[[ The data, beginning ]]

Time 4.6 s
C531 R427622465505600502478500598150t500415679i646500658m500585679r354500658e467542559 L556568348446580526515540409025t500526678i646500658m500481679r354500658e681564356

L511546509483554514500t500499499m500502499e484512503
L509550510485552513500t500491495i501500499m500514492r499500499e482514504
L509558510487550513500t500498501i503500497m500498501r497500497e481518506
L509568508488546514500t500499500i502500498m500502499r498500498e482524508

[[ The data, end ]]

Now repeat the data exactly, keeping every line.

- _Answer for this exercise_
Time 4.6 s
C531 R427622465505600502478500598150t500415679i646500658m500585679r354500658e467542559 L556568348446580526515540409025t500526678i646500658m500481679r354500658e681564356

L511546509483554514500t500499499m500502499e484512503
L509550510485552513500t500491495i501500499m500514492r499500499e482514504
L509558510487550513500t500498501i503500497m500498501r497500497e481518506
L509568508488546514500t500499500i502500498m500502499r498500498e482524508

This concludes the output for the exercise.